É divertido ler o que dizem sobre a nacionalidade dos papas. Como definir nacionalidades em dois mil anos de História? Quantas nações e países desapareceram ou mudaram suas fronteiras em vinte séculos?


De todo modo, alguns referenciais dizem muito: Espanha e Portugal, dos reis católicos, deram cinco papas: três espanhóis e dois portugueses. A Inglaterra, mais protestante do que católica, deu apenas um, como a católica Polônia. Síria e Palestina deram oito papas. A França (ou regiões hoje a ela pertencentes) deu 17. A Itália deu 203, dos quais 99 eram de Roma.

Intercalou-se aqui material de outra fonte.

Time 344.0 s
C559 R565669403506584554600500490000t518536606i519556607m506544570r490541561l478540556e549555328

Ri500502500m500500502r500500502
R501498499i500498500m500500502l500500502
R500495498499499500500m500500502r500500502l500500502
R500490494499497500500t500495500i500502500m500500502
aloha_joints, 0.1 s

O mais longo pontificado foi o de São Pedro: 34 anos. Pio IX (o primeiro Pio governou de 140 a 155) conduziu a Barca de São Pedro por 31 anos e sete meses. Depois desses dois, Leão XIII, com 25 anos e cinco meses, foi superado por João Paulo, no poder desde 1978.


João Paulo I ficou no poder por escassos 33 dias. Mas houve papados mais curtos. Celestino IV ficou apenas 16 dias, em 1241. Urbano VII, em 1590, ficou 12 dias. Pio III, 25 dias; Leão XI, 26; Dámaso II, 22; Teodoro II, 20.


João Paulo II morreu em casa, não quis voltar ao hospital. Mas 30 papas foram martirizados; seis foram assassinados; quatro morreram no exílio; dois morreram por ferimentos causados em motins; um morreu na prisão e um morreu porque caiu sobre ele o teto do recinto onde estava. Para 215 papas a morte foi natural.


O século 20 nos deu oito papas: Leão XIII (1878-1903); Pio X (1903-14);. Benedito XV (1914-22); Pio XI (1922-39); Pio XII (1939-58); João XXIII (1958-63); Paulo VI (1963-78); João Paulo I (1978) e João Paulo II (1978-2005).